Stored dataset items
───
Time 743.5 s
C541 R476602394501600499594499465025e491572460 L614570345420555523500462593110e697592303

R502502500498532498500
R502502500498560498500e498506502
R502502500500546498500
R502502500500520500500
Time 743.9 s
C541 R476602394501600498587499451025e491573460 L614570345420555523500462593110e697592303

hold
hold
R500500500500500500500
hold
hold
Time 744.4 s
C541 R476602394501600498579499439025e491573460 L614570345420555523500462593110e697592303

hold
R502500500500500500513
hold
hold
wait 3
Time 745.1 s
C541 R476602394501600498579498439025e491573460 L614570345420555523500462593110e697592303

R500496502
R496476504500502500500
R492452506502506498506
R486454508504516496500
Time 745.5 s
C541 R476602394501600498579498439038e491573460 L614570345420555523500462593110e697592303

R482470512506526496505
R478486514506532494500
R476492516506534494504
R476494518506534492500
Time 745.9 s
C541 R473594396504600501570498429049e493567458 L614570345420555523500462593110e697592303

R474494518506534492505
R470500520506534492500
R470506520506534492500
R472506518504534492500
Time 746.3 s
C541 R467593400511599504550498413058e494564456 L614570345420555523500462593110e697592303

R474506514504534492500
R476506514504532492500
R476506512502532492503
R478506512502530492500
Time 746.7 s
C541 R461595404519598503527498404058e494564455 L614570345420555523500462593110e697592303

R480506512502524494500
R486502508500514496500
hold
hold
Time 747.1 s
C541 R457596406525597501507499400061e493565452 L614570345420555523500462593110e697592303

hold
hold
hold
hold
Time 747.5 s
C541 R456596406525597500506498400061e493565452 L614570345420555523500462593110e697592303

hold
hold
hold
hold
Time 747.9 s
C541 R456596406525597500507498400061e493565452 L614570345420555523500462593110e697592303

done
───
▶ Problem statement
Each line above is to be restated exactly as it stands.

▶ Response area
Time 743.5 s
C541 R476602394501600499594499465025e491572460 L614570345420555523500462593110e697592303

R502502500498532498500
R502502500498560498500e498506502
R502502500500546498500
R502502500500520500500
Time 743.9 s
C541 R476602394501600498587499451025e491573460 L614570345420555523500462593110e697592303

hold
hold
R500500500500500500500
hold
hold
Time 744.4 s
C541 R476602394501600498579499439025e491573460 L614570345420555523500462593110e697592303

hold
R502500500500500500513
hold
hold
wait 3
Time 745.1 s
C541 R476602394501600498579498439025e491573460 L614570345420555523500462593110e697592303

R500496502
R496476504500502500500
R492452506502506498506
R486454508504516496500
Time 745.5 s
C541 R476602394501600498579498439038e491573460 L614570345420555523500462593110e697592303

R482470512506526496505
R478486514506532494500
R476492516506534494504
R476494518506534492500
Time 745.9 s
C541 R473594396504600501570498429049e493567458 L614570345420555523500462593110e697592303

R474494518506534492505
R470500520506534492500
R470506520506534492500
R472506518504534492500
Time 746.3 s
C541 R467593400511599504550498413058e494564456 L614570345420555523500462593110e697592303

R474506514504534492500
R476506514504532492500
R476506512502532492503
R478506512502530492500
Time 746.7 s
C541 R461595404519598503527498404058e494564455 L614570345420555523500462593110e697592303

R480506512502524494500
R486502508500514496500
hold
hold
Time 747.1 s
C541 R457596406525597501507499400061e493565452 L614570345420555523500462593110e697592303

hold
hold
hold
hold
Time 747.5 s
C541 R456596406525597500506498400061e493565452 L614570345420555523500462593110e697592303

hold
hold
hold
hold
Time 747.9 s
C541 R456596406525597500507498400061e493565452 L614570345420555523500462593110e697592303

done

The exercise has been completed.